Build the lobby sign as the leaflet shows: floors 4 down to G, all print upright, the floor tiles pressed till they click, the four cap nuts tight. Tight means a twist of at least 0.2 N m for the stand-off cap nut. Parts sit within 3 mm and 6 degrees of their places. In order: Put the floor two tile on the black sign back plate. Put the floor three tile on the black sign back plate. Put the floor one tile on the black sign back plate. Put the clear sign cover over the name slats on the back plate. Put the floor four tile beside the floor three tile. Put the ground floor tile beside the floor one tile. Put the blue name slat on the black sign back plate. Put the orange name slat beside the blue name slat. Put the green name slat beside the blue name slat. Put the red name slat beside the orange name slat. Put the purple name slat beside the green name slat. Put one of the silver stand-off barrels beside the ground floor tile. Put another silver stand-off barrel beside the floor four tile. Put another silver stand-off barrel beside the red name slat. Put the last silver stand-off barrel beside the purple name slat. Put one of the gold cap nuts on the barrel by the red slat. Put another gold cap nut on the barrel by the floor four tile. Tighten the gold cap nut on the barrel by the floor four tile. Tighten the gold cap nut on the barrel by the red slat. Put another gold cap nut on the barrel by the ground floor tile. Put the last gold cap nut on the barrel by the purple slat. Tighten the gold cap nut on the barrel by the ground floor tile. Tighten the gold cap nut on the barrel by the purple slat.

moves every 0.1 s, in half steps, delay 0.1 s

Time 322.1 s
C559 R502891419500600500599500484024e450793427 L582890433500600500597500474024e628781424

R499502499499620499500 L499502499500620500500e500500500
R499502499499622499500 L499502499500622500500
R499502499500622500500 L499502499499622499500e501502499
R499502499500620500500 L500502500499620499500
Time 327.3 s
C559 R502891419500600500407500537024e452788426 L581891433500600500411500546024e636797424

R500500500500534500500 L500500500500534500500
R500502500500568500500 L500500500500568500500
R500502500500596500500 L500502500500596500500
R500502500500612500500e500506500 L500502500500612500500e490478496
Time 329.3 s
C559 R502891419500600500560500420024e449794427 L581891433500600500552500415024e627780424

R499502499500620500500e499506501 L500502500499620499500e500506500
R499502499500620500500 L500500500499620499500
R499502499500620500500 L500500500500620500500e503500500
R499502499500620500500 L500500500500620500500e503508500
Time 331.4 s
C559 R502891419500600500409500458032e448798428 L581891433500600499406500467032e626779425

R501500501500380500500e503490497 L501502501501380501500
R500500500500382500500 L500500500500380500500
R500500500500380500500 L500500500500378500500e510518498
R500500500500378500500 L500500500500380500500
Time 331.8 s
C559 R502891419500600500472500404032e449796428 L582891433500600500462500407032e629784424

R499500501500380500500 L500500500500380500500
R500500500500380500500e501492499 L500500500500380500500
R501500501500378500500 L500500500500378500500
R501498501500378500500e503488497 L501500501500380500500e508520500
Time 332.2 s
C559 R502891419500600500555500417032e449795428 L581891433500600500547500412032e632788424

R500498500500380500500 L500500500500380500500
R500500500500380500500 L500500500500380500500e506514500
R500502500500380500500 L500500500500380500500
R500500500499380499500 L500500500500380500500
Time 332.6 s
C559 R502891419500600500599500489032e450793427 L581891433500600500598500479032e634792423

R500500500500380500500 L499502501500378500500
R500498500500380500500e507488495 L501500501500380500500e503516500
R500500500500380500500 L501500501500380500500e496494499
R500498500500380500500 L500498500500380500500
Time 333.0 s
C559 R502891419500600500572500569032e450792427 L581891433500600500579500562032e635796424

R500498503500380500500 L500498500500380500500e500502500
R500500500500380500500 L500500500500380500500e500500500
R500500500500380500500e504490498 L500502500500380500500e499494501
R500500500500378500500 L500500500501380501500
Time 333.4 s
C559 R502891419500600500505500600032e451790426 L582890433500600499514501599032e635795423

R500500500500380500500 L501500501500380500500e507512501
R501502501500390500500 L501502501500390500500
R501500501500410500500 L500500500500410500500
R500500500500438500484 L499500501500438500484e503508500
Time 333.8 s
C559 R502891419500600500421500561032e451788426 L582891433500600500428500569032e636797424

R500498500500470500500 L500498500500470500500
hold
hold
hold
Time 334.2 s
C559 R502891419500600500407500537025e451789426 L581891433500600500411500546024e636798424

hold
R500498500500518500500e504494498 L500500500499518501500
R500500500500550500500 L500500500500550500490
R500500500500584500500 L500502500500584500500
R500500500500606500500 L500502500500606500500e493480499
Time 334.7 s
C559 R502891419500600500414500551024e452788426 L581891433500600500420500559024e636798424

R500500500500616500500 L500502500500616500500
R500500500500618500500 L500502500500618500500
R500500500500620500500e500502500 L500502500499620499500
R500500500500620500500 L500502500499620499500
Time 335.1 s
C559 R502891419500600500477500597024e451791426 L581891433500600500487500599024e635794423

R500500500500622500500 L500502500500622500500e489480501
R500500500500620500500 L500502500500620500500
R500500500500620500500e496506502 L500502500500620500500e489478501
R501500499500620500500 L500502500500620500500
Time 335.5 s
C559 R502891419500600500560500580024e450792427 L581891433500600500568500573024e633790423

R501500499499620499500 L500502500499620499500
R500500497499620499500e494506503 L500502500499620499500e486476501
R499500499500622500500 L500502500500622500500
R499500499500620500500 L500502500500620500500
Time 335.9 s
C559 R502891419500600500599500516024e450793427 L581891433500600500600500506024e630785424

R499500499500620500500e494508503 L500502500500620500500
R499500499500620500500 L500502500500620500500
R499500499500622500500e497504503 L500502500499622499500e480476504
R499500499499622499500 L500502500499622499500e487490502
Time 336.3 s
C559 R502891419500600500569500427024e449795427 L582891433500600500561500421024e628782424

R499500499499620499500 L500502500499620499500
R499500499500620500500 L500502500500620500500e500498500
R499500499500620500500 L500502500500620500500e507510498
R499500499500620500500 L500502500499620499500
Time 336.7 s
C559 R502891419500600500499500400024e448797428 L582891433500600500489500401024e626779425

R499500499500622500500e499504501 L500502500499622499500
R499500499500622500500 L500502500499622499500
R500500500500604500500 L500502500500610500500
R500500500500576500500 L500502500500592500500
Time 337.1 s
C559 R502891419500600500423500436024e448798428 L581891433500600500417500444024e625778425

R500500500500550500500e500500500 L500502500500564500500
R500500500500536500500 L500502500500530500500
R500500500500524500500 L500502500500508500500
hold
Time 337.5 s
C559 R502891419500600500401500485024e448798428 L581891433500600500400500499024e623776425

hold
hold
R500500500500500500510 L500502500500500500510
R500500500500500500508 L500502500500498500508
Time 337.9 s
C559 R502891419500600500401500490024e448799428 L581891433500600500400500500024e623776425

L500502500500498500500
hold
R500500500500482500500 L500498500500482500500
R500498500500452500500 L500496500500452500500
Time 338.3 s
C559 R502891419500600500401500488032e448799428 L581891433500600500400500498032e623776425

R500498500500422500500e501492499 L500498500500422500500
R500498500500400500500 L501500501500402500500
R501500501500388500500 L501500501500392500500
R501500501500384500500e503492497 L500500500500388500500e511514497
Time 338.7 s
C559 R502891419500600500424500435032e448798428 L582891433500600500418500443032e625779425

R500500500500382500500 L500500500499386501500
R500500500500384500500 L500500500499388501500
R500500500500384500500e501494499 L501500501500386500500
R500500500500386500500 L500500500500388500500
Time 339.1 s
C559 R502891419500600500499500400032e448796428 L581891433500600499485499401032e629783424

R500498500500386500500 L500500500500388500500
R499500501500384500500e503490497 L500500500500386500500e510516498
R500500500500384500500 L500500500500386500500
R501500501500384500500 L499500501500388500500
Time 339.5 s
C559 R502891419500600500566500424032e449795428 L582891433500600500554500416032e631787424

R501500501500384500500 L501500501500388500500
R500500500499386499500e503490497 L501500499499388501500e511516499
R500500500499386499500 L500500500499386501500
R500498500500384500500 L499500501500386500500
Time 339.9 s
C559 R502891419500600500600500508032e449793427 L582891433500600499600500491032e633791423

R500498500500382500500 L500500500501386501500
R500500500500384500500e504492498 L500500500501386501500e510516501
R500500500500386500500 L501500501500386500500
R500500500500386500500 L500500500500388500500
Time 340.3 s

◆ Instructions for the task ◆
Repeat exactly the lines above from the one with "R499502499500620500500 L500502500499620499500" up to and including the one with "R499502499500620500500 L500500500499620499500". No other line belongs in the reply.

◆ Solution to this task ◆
R499502499500620500500 L500502500499620499500
Time 327.3 s
C559 R502891419500600500407500537024e452788426 L581891433500600500411500546024e636797424

R500500500500534500500 L500500500500534500500
R500502500500568500500 L500500500500568500500
R500502500500596500500 L500502500500596500500
R500502500500612500500e500506500 L500502500500612500500e490478496
Time 329.3 s
C559 R502891419500600500560500420024e449794427 L581891433500600500552500415024e627780424

R499502499500620500500e499506501 L500502500499620499500e500506500
R499502499500620500500 L500500500499620499500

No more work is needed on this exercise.